Investigations are generally divided into 2 broad groups. The first thing to do is to obtain a tissue sample (biopsy) to confirm that the growth indeed is a cancer. The second thing to do is to obtain scans of the tumor, the neck and the rest of the body to determine what stage the cancer is. Scans that may be performed include CT, MRI, US or PET scans. Many of the scans are complimentary and do not be surprised if your doctor asks for more than one scan as each scan compliments the other.

What are the general principles of treatment?

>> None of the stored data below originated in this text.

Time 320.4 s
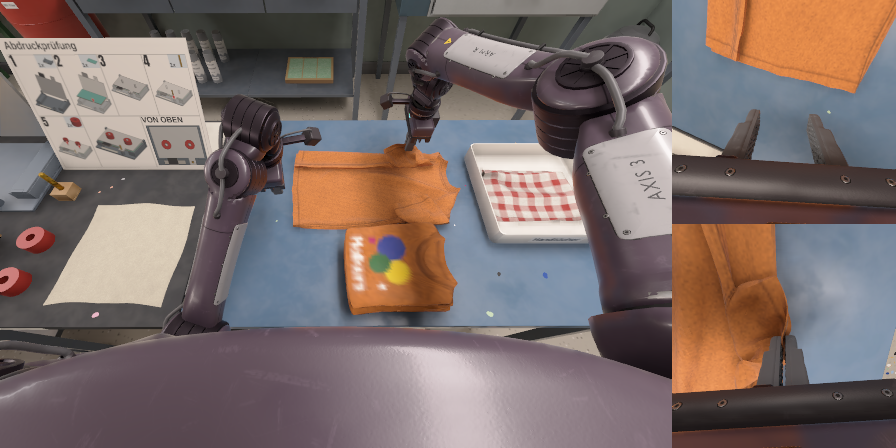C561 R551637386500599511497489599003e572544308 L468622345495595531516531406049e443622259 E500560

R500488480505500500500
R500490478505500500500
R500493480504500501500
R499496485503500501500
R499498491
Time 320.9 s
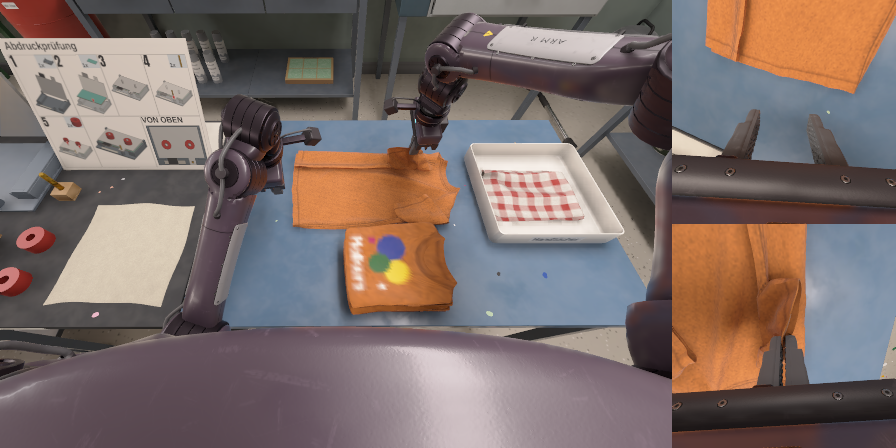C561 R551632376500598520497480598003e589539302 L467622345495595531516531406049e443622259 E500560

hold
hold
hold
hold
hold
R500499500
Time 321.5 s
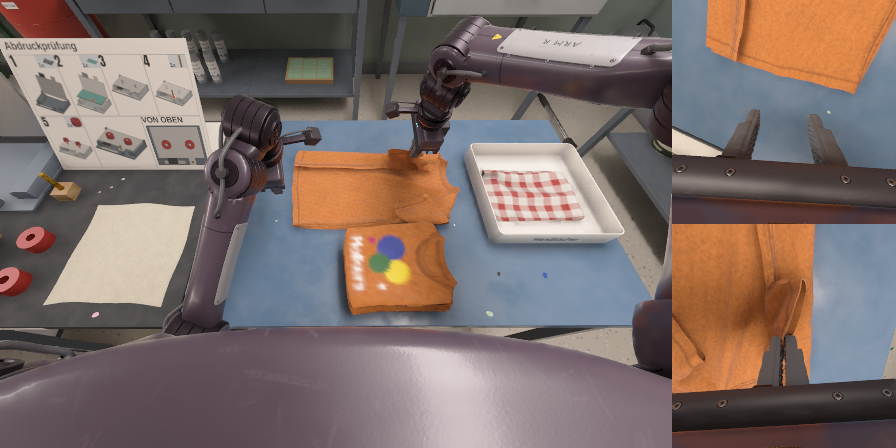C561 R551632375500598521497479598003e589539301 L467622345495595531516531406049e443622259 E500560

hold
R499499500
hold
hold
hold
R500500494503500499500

The management of head and neck cancers, especially for advanced cancers can be complex but in general, the following principles apply:

  1. Early stage cancers usually need one mode of treatment (either surgery or radiotherapy)
  2. Advanced stage cancers usually need at least 2 modes of treatment (either surgery with radiotherapy, or radiotherapy with chemotherapy)
  3. The use of chemotherapy with radiotherapy (as opposed to surgery and radiotherapy) has the advantage of enabling preservation of the tissues and organs from which the cancer arises (and hence in theory preservation of functions like swallowing and speech). Equivalent cure rates can be achieved with either option in some instances. However this is not always the case. Depending on the location and size of the cancer, the choice of surgery and radiotherapy may be preferable over chemoradiotherapy to achieve better cure rates. Additionally, some cancers are best treated with surgery and radiotherapy rather than radiotherapy and chemotherapy. Your specialist is best placed to explain this to you.
  4. Whether or not a patient is suitable for surgery and radiotherapy or chemotherapy and radiotherapy also depends on many other factors, such as age of the patient, health in general and current function of the organ from which the cancer arises.
  5. Sometimes, very advanced cancers are best treated with all 3 modalities (surgery, radiotherapy and chemotherapy)

What is the prognosis and cure rate?

This varies greatly depending on the stage of tumor and type of tumor. Clinicians often talk about 5 year survival rates, as it is premature to say a patient is cured till at least 5 years have elapsed. In general, the 5 year overall survival rate is about 70-90% for early stage cancers and 30-50% for advanced stage cancers. However, certain cancers like nasopharyngeal cancers, some oropharyngeal cancers, voice box and most thyroid cancers have a much better prognosis then the general figures.

What are the side effects of treatment?

Many patients are naturally worried about the side effects of surgery, radiotherapy and chemotherapy. They are in particular worried about the effects of treatment on physical functions such as speech and swallowing. These worries are well founded, but this should not stop the patient from undergoing treatment. The reason for this is that if the cancer is left untreated, these very functions will be severely affected nonetheless by the growth of the cancer.

Your specialist will discuss with you the best treatment options available to achieve a cure, yet ensuring optimal bodily functions such as speech and swallowing. When surgery is performed, there are certain “procedures” that can be performed to ensure better speech and swallowing outcomes. For example, a patient with a tongue cancer that requires surgery to remove the tongue cancer may in certain situations, benefit from having his/ her tongue reconstructed by a reconstructive surgeon to optimise speech and swallowing. Another example would be in patients that have to undergo voice box removal for treatment of laryngeal cancer. A small operation (Tracheo-esophageal puncture) will allow the patient to develop natural speech with the help of a speech therapist.

Head and neck Cancer Service at TTSH

Here at TTSH, we believe that your first treatment for head and neck cancer is the most important as salvage cases are more difficult to cure. Hence the type of treatment you receive on initial diagnosis is very important. At the same time, we realise that surviving a head and neck cancer is an entire journey, a journey that we will take with you.